Guittard began as many ventures do, with aspirations that shifted dramatically. Gary’s great-grandfather Etienne Guittard left his home in Tournus, France, for San Francisco’s Barbary Coast, hoping to strike it rich in the Gold Rush. When he found that wealthy miners would pay handsomely for his chocolates, he changed course. Similarly, Gary never planned to work at Guittard, where his older brother Jay was expected to take over. Passionate about the outdoors and adventure sports, Gary went to college in Colorado and then worked in advertising in San Francisco. In 1973, he returned to the fold, “hat in my hand”, after being laid off. His father, Horace, told him to work elsewhere and develop a skill, and he landed a job as a food broker, introducing new products to grocery stores. Two years later, he joined Guittard, sharing an office with his father and brother, and focussed on expanding sales of consumer products, such as the home-baking line.

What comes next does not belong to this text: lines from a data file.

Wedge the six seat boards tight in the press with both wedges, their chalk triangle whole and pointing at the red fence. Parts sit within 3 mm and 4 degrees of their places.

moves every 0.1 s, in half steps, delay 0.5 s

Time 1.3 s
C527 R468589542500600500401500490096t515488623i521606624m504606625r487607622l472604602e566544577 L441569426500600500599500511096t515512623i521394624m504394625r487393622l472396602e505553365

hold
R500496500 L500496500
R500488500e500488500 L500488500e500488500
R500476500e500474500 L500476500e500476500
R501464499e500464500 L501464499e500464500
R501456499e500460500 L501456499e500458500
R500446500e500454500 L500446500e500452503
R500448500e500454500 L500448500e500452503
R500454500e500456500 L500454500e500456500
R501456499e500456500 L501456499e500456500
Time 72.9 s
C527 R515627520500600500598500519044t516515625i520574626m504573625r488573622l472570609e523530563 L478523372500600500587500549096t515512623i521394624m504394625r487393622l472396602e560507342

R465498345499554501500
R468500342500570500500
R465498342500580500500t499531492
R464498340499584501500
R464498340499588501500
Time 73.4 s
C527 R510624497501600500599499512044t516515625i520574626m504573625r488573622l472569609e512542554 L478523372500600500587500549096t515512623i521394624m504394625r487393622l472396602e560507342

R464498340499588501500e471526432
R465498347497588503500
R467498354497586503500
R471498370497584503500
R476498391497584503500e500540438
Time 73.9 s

When our customers are successful, we are successful. We grow with them.


And then in 1989, after his father, 76, and brother, 46, died within six months of each other, his father of amyotrophic lateral sclerosis and his brother of a heart attack, Gary took over the company. The loss was devastating personally, but he says he was ready: “I had a vision; I felt pretty confident. I just focussed on the things that needed to be done and what came next. There wasn’t any kind of ‘aha’ moment or ‘Oh God’ or ‘Oh boy’. There was just the fact and reality that this is the way it is.”

The family’s business had always been based on doing what it takes to build relationships. When sugar prices quadrupled in the 1970s, Gary went to each of his ­clients and asked them to renegotiate their contracts. The exercise taught him not only who his friends were but also an important lesson: “Those that renegotiated stayed in business. Most of the ones that didn’t don’t exist today.”

In the 1950s, when See’s wanted its chocolate delivered in liquid form, Guittard began sending tankers of melted chocolate directly to the company. This summer, after Guittard missed a delivery date, it took a $11,000 hit to fly 2,000 pounds of chocolate to the Honolulu Cookie Co. Mark Spini, vice president of sales, who’s been with Guittard for 31 years, says, “We understand we’re dealing with entrepreneurs growing their businesses. We were once like that too.”

In the 1970s, a Palo Alto housewife named Debbi stopped by regularly as she experimented with a chocolate chip cookie recipe. Eventually, she launched Mrs Fields Cookies. Around the same time, a friend of Gary’s, working at a fledgling coffee roaster in Seattle, called him seeking help to develop mocha for hot chocolate; Starbucks remains a customer today. “When our customers are successful, we are successful,” says Clark Guittard, 45, Gary’s nephew and director of international sales. “We grow with them.”